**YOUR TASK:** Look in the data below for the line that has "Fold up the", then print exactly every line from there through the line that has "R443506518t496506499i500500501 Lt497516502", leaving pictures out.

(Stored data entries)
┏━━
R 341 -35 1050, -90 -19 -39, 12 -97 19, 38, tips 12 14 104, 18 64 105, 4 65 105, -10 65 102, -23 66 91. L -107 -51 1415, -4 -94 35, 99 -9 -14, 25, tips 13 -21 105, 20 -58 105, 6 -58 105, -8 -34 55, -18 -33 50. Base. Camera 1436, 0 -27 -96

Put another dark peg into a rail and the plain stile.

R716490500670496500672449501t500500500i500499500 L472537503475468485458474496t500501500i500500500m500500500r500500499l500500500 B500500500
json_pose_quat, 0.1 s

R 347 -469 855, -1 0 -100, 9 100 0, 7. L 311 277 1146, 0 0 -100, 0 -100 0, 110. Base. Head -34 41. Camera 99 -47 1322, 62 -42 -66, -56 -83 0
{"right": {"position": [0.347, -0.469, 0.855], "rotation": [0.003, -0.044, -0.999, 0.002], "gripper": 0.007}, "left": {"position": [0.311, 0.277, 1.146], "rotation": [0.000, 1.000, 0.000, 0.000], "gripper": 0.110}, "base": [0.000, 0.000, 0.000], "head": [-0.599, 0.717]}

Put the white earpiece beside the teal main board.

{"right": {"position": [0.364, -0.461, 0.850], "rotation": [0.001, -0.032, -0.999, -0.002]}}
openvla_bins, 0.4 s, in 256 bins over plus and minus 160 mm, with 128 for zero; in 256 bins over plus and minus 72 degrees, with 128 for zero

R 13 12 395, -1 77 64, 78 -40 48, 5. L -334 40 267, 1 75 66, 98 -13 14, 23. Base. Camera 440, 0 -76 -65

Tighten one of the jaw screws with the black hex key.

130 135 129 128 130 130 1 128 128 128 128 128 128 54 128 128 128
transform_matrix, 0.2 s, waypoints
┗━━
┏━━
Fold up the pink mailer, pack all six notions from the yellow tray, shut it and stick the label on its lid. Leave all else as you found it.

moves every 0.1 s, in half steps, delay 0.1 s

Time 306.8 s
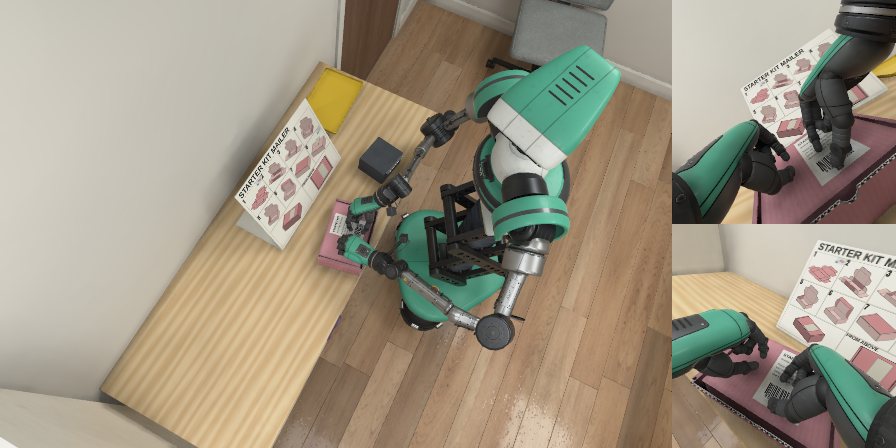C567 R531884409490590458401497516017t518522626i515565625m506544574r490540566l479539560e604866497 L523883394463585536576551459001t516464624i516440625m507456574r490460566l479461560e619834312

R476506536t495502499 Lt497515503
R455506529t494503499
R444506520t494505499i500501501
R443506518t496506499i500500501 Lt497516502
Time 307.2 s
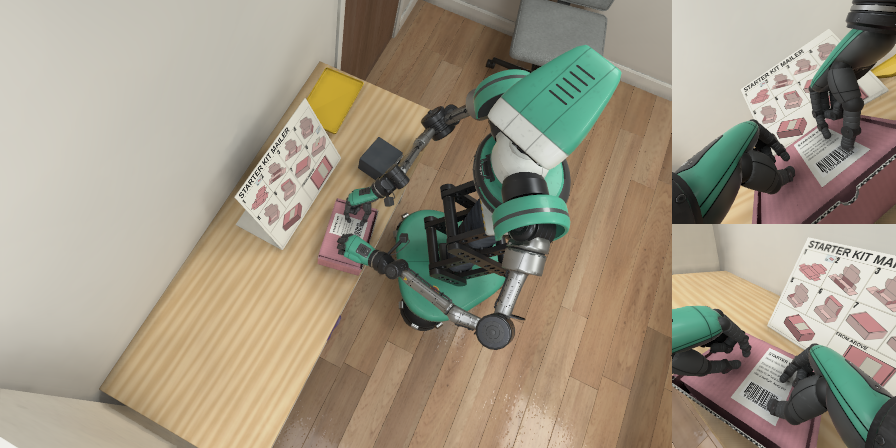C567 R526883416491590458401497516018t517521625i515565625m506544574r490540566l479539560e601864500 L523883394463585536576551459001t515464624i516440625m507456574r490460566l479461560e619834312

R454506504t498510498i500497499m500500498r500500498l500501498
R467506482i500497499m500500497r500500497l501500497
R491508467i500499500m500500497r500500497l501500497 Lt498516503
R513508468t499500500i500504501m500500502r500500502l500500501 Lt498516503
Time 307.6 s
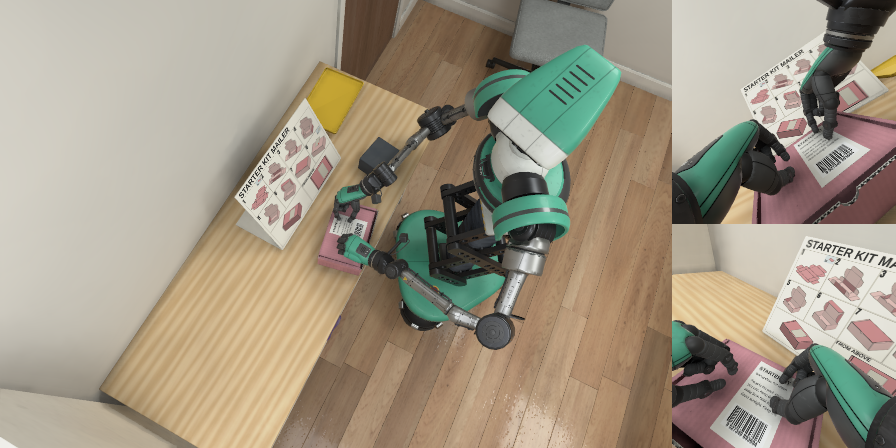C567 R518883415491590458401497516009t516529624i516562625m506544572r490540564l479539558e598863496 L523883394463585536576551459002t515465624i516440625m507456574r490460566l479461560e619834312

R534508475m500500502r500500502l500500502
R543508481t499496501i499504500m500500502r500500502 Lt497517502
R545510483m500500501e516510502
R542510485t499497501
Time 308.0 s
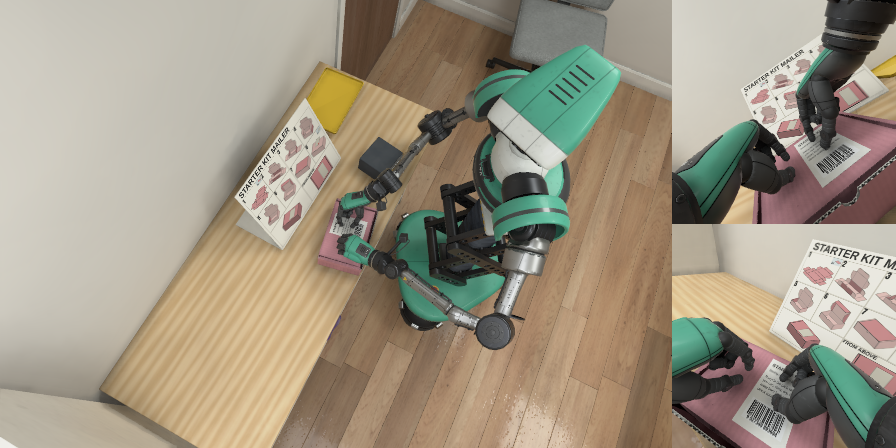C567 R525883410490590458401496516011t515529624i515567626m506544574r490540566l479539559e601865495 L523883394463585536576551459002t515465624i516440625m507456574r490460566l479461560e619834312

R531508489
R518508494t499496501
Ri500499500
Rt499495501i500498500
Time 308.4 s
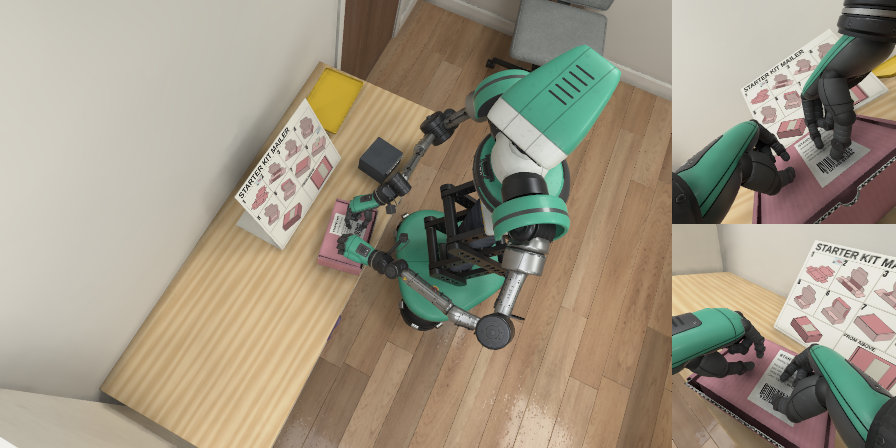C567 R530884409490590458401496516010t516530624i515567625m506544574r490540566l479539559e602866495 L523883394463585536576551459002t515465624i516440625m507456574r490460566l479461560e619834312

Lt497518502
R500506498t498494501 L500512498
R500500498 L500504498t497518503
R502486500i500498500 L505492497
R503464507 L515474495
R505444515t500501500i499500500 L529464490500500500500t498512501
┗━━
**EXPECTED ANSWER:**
Fold up the pink mailer, pack all six notions from the yellow tray, shut it and stick the label on its lid. Leave all else as you found it.

moves every 0.1 s, in half steps, delay 0.1 s

Time 306.8 s
C567 R531884409490590458401497516017t518522626i515565625m506544574r490540566l479539560e604866497 L523883394463585536576551459001t516464624i516440625m507456574r490460566l479461560e619834312

R476506536t495502499 Lt497515503
R455506529t494503499
R444506520t494505499i500501501
R443506518t496506499i500500501 Lt497516502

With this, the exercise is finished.